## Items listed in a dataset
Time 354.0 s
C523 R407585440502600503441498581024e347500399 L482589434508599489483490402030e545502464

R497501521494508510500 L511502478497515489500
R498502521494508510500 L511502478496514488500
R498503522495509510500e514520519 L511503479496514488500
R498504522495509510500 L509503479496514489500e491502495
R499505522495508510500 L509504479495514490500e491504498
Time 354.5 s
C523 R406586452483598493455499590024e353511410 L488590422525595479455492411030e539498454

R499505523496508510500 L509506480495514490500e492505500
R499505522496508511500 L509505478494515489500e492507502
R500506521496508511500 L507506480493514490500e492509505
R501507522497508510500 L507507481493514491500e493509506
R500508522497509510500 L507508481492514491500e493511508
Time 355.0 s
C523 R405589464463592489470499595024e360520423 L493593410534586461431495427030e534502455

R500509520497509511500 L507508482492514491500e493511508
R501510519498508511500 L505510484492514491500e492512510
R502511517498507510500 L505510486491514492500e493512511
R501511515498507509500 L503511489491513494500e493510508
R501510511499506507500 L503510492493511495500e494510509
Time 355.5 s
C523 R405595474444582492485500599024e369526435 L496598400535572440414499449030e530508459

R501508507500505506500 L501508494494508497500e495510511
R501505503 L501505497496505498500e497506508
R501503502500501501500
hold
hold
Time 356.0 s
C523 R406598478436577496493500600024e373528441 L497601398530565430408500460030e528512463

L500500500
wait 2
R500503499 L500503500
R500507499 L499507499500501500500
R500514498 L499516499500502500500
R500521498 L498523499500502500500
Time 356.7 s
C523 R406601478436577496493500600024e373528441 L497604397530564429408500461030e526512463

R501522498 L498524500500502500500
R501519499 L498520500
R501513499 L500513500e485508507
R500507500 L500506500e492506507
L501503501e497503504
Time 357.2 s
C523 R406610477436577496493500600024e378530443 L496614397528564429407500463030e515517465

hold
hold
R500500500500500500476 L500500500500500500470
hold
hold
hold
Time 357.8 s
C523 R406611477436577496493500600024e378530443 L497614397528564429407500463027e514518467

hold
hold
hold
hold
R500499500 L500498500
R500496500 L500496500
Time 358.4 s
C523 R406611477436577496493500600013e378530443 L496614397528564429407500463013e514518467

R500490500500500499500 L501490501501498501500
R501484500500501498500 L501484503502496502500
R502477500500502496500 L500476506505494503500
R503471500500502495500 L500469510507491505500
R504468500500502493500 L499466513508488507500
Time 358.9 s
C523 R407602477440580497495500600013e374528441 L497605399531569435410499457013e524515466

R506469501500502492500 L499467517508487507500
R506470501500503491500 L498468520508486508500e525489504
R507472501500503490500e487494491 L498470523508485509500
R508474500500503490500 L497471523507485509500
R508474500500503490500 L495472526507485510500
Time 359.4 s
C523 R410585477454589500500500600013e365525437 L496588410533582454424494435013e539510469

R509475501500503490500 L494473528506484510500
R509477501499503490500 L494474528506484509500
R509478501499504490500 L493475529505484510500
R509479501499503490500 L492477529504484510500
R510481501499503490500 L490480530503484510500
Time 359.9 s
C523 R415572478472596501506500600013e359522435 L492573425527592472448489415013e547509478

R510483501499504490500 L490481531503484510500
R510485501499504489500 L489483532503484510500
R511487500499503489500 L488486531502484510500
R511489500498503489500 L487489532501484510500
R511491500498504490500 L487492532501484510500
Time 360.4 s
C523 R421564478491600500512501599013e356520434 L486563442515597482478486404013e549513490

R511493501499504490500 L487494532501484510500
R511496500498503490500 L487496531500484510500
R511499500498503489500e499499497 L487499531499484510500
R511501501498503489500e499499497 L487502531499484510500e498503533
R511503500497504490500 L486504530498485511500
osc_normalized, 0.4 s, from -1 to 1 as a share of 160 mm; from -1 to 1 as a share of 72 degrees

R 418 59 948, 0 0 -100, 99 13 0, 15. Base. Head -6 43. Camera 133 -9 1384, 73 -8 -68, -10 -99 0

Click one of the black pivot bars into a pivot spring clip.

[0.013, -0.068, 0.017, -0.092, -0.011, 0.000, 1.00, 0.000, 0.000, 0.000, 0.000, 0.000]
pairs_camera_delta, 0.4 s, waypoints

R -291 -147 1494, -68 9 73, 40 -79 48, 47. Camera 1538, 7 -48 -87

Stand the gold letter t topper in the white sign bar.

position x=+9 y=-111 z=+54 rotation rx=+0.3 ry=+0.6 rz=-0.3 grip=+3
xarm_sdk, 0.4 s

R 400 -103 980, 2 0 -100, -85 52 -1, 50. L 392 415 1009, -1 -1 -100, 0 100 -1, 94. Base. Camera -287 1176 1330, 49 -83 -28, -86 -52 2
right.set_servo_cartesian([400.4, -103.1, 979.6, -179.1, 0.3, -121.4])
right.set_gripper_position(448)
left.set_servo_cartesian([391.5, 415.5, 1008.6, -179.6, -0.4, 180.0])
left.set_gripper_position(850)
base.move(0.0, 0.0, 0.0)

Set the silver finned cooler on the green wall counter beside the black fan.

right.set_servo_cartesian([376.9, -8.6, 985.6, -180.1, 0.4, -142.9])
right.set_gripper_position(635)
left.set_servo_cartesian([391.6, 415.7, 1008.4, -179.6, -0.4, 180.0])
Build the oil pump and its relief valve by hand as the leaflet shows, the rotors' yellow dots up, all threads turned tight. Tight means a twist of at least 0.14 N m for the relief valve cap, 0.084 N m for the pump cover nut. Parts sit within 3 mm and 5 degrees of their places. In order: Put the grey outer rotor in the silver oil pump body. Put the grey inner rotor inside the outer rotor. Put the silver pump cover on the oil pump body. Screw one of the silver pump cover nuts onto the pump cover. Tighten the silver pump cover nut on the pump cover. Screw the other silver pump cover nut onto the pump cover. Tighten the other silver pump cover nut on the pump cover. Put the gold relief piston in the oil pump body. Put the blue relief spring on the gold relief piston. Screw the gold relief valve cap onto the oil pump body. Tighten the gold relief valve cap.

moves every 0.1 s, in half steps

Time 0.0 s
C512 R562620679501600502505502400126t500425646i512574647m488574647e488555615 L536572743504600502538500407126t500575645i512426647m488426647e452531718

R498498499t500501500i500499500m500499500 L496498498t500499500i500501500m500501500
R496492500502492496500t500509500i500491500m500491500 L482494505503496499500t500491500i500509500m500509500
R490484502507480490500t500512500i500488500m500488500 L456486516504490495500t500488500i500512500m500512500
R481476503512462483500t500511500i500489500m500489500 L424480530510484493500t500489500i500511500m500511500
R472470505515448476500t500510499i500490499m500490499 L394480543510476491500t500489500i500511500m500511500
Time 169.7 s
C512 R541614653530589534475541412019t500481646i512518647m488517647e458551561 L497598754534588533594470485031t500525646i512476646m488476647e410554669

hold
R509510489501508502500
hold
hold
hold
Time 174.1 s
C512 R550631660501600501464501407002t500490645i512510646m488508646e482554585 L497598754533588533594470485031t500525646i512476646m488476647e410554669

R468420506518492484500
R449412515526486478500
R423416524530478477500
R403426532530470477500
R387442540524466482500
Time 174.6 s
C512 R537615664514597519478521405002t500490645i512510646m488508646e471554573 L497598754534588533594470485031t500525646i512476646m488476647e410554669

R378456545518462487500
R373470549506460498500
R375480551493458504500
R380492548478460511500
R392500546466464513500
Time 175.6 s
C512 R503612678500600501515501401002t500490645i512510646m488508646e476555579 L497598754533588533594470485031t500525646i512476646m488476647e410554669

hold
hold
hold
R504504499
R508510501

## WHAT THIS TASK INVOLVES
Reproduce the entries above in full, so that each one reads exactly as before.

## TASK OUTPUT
Time 354.0 s
C523 R407585440502600503441498581024e347500399 L482589434508599489483490402030e545502464

R497501521494508510500 L511502478497515489500
R498502521494508510500 L511502478496514488500
R498503522495509510500e514520519 L511503479496514488500
R498504522495509510500 L509503479496514489500e491502495
R499505522495508510500 L509504479495514490500e491504498
Time 354.5 s
C523 R406586452483598493455499590024e353511410 L488590422525595479455492411030e539498454

R499505523496508510500 L509506480495514490500e492505500
R499505522496508511500 L509505478494515489500e492507502
R500506521496508511500 L507506480493514490500e492509505
R501507522497508510500 L507507481493514491500e493509506
R500508522497509510500 L507508481492514491500e493511508
Time 355.0 s
C523 R405589464463592489470499595024e360520423 L493593410534586461431495427030e534502455

R500509520497509511500 L507508482492514491500e493511508
R501510519498508511500 L505510484492514491500e492512510
R502511517498507510500 L505510486491514492500e493512511
R501511515498507509500 L503511489491513494500e493510508
R501510511499506507500 L503510492493511495500e494510509
Time 355.5 s
C523 R405595474444582492485500599024e369526435 L496598400535572440414499449030e530508459

R501508507500505506500 L501508494494508497500e495510511
R501505503 L501505497496505498500e497506508
R501503502500501501500
hold
hold
Time 356.0 s
C523 R406598478436577496493500600024e373528441 L497601398530565430408500460030e528512463

L500500500
wait 2
R500503499 L500503500
R500507499 L499507499500501500500
R500514498 L499516499500502500500
R500521498 L498523499500502500500
Time 356.7 s
C523 R406601478436577496493500600024e373528441 L497604397530564429408500461030e526512463

R501522498 L498524500500502500500
R501519499 L498520500
R501513499 L500513500e485508507
R500507500 L500506500e492506507
L501503501e497503504
Time 357.2 s
C523 R406610477436577496493500600024e378530443 L496614397528564429407500463030e515517465

hold
hold
R500500500500500500476 L500500500500500500470
hold
hold
hold
Time 357.8 s
C523 R406611477436577496493500600024e378530443 L497614397528564429407500463027e514518467

hold
hold
hold
hold
R500499500 L500498500
R500496500 L500496500
Time 358.4 s
C523 R406611477436577496493500600013e378530443 L496614397528564429407500463013e514518467

R500490500500500499500 L501490501501498501500
R501484500500501498500 L501484503502496502500
R502477500500502496500 L500476506505494503500
R503471500500502495500 L500469510507491505500
R504468500500502493500 L499466513508488507500
Time 358.9 s
C523 R407602477440580497495500600013e374528441 L497605399531569435410499457013e524515466

R506469501500502492500 L499467517508487507500
R506470501500503491500 L498468520508486508500e525489504
R507472501500503490500e487494491 L498470523508485509500
R508474500500503490500 L497471523507485509500
R508474500500503490500 L495472526507485510500
Time 359.4 s
C523 R410585477454589500500500600013e365525437 L496588410533582454424494435013e539510469

R509475501500503490500 L494473528506484510500
R509477501499503490500 L494474528506484509500
R509478501499504490500 L493475529505484510500
R509479501499503490500 L492477529504484510500
R510481501499503490500 L490480530503484510500
Time 359.9 s
C523 R415572478472596501506500600013e359522435 L492573425527592472448489415013e547509478

R510483501499504490500 L490481531503484510500
R510485501499504489500 L489483532503484510500
R511487500499503489500 L488486531502484510500
R511489500498503489500 L487489532501484510500
R511491500498504490500 L487492532501484510500
Time 360.4 s
C523 R421564478491600500512501599013e356520434 L486563442515597482478486404013e549513490

R511493501499504490500 L487494532501484510500
R511496500498503490500 L487496531500484510500
R511499500498503489500e499499497 L487499531499484510500
R511501501498503489500e499499497 L487502531499484510500e498503533
R511503500497504490500 L486504530498485511500
osc_normalized, 0.4 s, from -1 to 1 as a share of 160 mm; from -1 to 1 as a share of 72 degrees

R 418 59 948, 0 0 -100, 99 13 0, 15. Base. Head -6 43. Camera 133 -9 1384, 73 -8 -68, -10 -99 0

Click one of the black pivot bars into a pivot spring clip.

[0.013, -0.068, 0.017, -0.092, -0.011, 0.000, 1.00, 0.000, 0.000, 0.000, 0.000, 0.000]
pairs_camera_delta, 0.4 s, waypoints

R -291 -147 1494, -68 9 73, 40 -79 48, 47. Camera 1538, 7 -48 -87

Stand the gold letter t topper in the white sign bar.

position x=+9 y=-111 z=+54 rotation rx=+0.3 ry=+0.6 rz=-0.3 grip=+3
xarm_sdk, 0.4 s

R 400 -103 980, 2 0 -100, -85 52 -1, 50. L 392 415 1009, -1 -1 -100, 0 100 -1, 94. Base. Camera -287 1176 1330, 49 -83 -28, -86 -52 2
right.set_servo_cartesian([400.4, -103.1, 979.6, -179.1, 0.3, -121.4])
right.set_gripper_position(448)
left.set_servo_cartesian([391.5, 415.5, 1008.6, -179.6, -0.4, 180.0])
left.set_gripper_position(850)
base.move(0.0, 0.0, 0.0)

Set the silver finned cooler on the green wall counter beside the black fan.

right.set_servo_cartesian([376.9, -8.6, 985.6, -180.1, 0.4, -142.9])
right.set_gripper_position(635)
left.set_servo_cartesian([391.6, 415.7, 1008.4, -179.6, -0.4, 180.0])
Build the oil pump and its relief valve by hand as the leaflet shows, the rotors' yellow dots up, all threads turned tight. Tight means a twist of at least 0.14 N m for the relief valve cap, 0.084 N m for the pump cover nut. Parts sit within 3 mm and 5 degrees of their places. In order: Put the grey outer rotor in the silver oil pump body. Put the grey inner rotor inside the outer rotor. Put the silver pump cover on the oil pump body. Screw one of the silver pump cover nuts onto the pump cover. Tighten the silver pump cover nut on the pump cover. Screw the other silver pump cover nut onto the pump cover. Tighten the other silver pump cover nut on the pump cover. Put the gold relief piston in the oil pump body. Put the blue relief spring on the gold relief piston. Screw the gold relief valve cap onto the oil pump body. Tighten the gold relief valve cap.

moves every 0.1 s, in half steps

Time 0.0 s
C512 R562620679501600502505502400126t500425646i512574647m488574647e488555615 L536572743504600502538500407126t500575645i512426647m488426647e452531718

R498498499t500501500i500499500m500499500 L496498498t500499500i500501500m500501500
R496492500502492496500t500509500i500491500m500491500 L482494505503496499500t500491500i500509500m500509500
R490484502507480490500t500512500i500488500m500488500 L456486516504490495500t500488500i500512500m500512500
R481476503512462483500t500511500i500489500m500489500 L424480530510484493500t500489500i500511500m500511500
R472470505515448476500t500510499i500490499m500490499 L394480543510476491500t500489500i500511500m500511500
Time 169.7 s
C512 R541614653530589534475541412019t500481646i512518647m488517647e458551561 L497598754534588533594470485031t500525646i512476646m488476647e410554669

hold
R509510489501508502500
hold
hold
hold
Time 174.1 s
C512 R550631660501600501464501407002t500490645i512510646m488508646e482554585 L497598754533588533594470485031t500525646i512476646m488476647e410554669

R468420506518492484500
R449412515526486478500
R423416524530478477500
R403426532530470477500
R387442540524466482500
Time 174.6 s
C512 R537615664514597519478521405002t500490645i512510646m488508646e471554573 L497598754534588533594470485031t500525646i512476646m488476647e410554669

R378456545518462487500
R373470549506460498500
R375480551493458504500
R380492548478460511500
R392500546466464513500
Time 175.6 s
C512 R503612678500600501515501401002t500490645i512510646m488508646e476555579 L497598754533588533594470485031t500525646i512476646m488476647e410554669

hold
hold
hold
R504504499
R508510501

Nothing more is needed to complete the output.